Chapter 8
Grace burst through the front door of the Lantern House, still dripping.
The door swung close behind her, slamming and engulfing the entire place with darkness.
She stalked through the rooms, feeling at the walls and stubbing her bare toes, till she managed to climb up the stairs and take shelter in the quiet and secluded loft.
She thought that the creepy lantern was the last place she would want to be in the entire house, but there was something comforting about the dark thing.
The light no longer came to life, but knowing that it was once meant to guide someone back home was enough to bring some sort of warmth to Grace’s trembling chest.
The windows overlooked the lake, where the moon could be seen reflecting off the undisturbed surface. The sound of crickets and owls echoed through the house as Grace hunkered down beside the tall lantern, her entire body riddled with relentless shakes.
“You’re not crazy,” Grace whispered into her knees. “But…but you’re something.”

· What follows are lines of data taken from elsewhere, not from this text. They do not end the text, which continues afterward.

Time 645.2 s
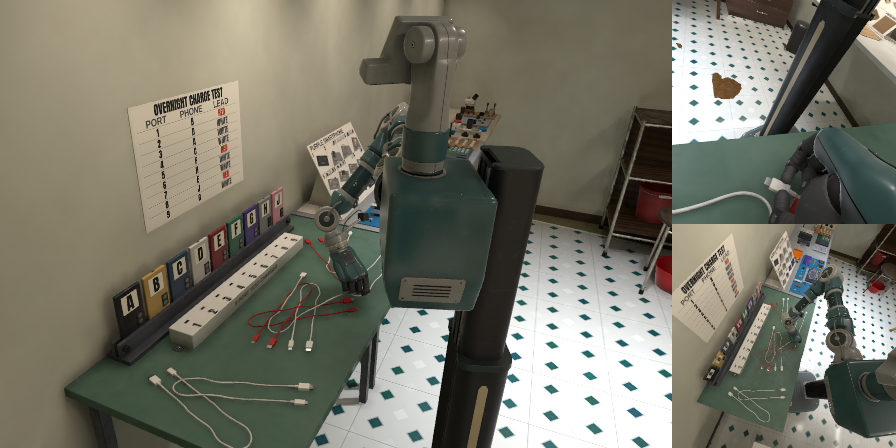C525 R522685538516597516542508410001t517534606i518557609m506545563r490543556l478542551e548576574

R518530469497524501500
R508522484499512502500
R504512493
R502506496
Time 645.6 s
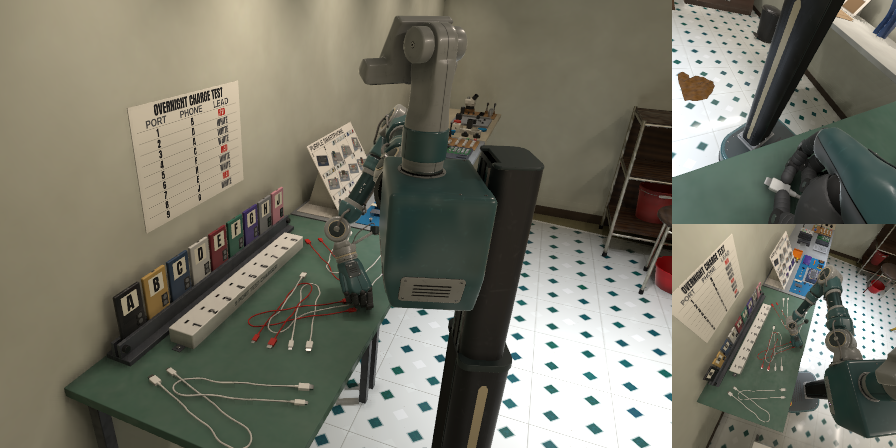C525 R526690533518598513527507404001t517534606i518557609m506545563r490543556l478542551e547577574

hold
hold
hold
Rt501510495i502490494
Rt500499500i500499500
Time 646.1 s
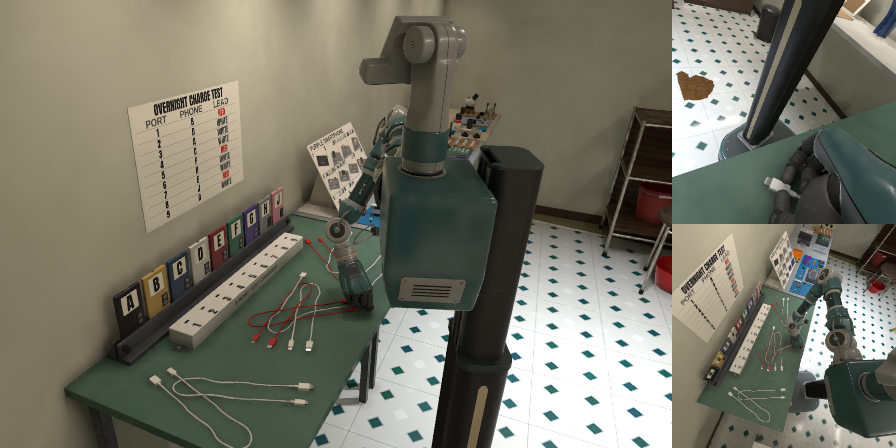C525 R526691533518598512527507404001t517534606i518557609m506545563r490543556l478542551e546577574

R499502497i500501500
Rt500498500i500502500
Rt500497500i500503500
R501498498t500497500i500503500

Something happened back there. She couldn’t deny that.
Maybe they drugged her and she was hallucinating.
Or maybe Grace had been sick for a long time, and her night of drinking and letting loose was the final straw.
Perhaps she was in the downward spiral of her life, set to only get worse from there.
But it wasn’t like she was harmed. It wasn’t like she was bullied or beaten or wounded.
Sure, Grace had been thrown into a new reality, but…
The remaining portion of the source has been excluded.